Jean-Paul Guimond, fournisseur officiel de la musique trad, est mort à 92 ans
Un vieillard qui meurt, c'est une bibliothèque qui brûle. Le proverbe aura rarement sonné aussi vrai que depuis la mort de Jean-Paul Guimond qui, vendredi, n'a pas survécu à une chirurgie de la hanche qu'il devait subir d'urgence.
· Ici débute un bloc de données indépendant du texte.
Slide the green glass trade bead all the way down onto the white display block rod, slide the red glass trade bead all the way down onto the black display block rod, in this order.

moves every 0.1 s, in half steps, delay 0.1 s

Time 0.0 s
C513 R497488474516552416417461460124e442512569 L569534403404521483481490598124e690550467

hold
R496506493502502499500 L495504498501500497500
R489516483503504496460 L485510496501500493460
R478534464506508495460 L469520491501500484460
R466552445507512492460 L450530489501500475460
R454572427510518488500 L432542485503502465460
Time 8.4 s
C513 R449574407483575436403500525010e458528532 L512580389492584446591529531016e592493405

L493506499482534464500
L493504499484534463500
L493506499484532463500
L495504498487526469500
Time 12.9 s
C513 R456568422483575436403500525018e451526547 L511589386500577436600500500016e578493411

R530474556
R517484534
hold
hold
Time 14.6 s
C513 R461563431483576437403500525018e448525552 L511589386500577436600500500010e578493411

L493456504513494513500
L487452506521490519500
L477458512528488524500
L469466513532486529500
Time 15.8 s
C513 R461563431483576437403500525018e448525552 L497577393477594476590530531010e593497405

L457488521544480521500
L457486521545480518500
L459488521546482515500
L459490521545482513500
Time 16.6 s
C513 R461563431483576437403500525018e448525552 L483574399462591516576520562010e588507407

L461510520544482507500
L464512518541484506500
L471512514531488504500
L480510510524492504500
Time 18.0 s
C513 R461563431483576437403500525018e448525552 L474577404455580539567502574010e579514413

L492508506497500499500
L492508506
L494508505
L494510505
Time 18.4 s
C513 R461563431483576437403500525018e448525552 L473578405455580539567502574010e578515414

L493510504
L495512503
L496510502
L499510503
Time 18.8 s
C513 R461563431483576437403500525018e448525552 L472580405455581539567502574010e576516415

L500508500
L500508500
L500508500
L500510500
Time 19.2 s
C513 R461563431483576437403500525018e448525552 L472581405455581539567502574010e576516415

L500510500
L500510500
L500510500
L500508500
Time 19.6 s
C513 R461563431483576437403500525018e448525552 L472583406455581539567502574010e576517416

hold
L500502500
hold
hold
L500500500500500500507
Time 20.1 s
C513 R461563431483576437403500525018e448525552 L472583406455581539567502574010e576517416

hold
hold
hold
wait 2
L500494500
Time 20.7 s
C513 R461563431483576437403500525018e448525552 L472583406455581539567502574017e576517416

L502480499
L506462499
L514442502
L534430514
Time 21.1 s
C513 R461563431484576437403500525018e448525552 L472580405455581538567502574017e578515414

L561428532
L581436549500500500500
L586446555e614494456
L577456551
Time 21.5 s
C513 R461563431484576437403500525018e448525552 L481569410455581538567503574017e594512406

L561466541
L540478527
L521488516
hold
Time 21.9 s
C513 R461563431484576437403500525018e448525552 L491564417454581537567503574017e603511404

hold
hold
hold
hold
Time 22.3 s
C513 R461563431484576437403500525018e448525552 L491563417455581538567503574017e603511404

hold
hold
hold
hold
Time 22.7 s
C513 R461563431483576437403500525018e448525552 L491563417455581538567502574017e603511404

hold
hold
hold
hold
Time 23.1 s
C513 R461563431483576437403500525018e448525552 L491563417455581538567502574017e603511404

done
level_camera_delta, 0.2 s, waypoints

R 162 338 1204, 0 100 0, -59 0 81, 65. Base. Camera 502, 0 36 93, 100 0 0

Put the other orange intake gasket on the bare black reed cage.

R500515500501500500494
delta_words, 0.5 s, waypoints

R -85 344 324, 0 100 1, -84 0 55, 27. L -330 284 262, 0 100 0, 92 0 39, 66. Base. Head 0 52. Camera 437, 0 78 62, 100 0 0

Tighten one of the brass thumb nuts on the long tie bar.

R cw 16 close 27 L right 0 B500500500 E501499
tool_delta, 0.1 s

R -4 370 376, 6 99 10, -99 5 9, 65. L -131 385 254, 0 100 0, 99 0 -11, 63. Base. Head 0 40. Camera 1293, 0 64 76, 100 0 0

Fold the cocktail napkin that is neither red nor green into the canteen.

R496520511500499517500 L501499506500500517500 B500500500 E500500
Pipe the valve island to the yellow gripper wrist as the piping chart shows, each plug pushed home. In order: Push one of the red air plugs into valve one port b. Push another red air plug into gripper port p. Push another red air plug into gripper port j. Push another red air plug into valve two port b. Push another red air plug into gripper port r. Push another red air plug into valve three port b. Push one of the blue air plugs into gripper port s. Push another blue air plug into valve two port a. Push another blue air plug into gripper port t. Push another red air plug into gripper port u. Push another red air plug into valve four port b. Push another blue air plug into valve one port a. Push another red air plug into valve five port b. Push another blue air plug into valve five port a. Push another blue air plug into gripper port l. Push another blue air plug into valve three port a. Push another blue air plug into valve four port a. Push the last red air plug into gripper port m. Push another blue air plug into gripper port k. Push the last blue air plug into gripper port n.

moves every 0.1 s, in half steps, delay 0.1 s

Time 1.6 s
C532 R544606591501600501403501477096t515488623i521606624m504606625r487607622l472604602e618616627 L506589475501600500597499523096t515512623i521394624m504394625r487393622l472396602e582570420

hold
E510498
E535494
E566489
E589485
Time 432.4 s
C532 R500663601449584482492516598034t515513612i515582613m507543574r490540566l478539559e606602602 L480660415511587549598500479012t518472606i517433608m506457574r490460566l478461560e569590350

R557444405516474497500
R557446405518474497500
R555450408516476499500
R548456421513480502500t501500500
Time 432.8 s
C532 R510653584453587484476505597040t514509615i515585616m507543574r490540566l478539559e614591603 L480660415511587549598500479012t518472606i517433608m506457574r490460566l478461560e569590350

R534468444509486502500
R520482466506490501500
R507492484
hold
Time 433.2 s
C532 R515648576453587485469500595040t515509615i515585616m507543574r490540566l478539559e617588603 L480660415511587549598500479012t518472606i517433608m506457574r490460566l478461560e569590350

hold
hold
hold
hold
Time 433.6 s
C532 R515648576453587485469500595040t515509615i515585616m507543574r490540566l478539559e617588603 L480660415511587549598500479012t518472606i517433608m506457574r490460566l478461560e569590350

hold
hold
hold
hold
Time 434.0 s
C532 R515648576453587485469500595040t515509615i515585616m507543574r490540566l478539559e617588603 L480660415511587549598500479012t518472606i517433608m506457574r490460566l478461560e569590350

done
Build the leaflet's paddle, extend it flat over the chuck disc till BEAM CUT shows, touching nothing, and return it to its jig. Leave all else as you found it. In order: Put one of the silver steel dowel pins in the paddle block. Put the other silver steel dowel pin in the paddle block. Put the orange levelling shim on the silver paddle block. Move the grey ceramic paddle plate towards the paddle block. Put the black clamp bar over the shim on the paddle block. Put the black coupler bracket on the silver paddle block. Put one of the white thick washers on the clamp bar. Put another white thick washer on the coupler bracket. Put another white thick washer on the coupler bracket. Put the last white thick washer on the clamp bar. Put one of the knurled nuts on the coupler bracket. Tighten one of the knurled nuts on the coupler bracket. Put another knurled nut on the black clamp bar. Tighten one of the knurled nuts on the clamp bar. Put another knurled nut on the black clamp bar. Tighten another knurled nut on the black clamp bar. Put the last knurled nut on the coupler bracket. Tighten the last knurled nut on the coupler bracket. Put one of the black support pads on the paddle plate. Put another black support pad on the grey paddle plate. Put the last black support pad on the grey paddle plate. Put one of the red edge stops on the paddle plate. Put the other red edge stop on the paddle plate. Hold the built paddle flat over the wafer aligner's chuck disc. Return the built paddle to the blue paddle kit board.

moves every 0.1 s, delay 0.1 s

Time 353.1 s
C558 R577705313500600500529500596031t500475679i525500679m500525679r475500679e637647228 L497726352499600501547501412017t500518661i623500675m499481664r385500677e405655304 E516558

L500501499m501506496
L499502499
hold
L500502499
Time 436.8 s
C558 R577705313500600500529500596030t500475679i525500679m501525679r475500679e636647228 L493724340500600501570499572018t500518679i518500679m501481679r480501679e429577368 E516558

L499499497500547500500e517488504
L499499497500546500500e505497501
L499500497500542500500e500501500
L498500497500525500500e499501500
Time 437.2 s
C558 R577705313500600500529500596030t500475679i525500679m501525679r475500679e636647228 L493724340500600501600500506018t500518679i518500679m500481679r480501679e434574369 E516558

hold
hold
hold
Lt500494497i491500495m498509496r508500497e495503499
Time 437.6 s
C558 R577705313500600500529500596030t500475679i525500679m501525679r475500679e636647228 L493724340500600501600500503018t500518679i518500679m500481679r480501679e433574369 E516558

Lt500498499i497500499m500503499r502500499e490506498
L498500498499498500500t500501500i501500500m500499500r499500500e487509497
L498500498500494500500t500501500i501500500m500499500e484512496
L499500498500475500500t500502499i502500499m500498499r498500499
Son décès à l'âge de 92 ans survient alors que se déroule à Saint-Charles-Borromée le festival Mémoire et Racines, une des plus grandes célébrations québécoises pour le milieu du trad, où il avait ses habitudes.
Né en 1933 à Wotton, un village agricole situé à une quinzaine de minutes de Val-des-Sources, le jeune Jean-Paul a 13 ou 14 ans lorsqu'il chante pour la première fois en public, durant une veillée « chez le père Constant ». Son propre paternel avait bien pris soin de réchauffer son fils en lui servant quelques verres de gin. Il ne cessera jamais d'interpréter des airs hérités de ses parents, Hormidas et Alice, qu'il avait appris par cœur en s'échinant avec eux sur la terre familiale, où il a passé sa vie.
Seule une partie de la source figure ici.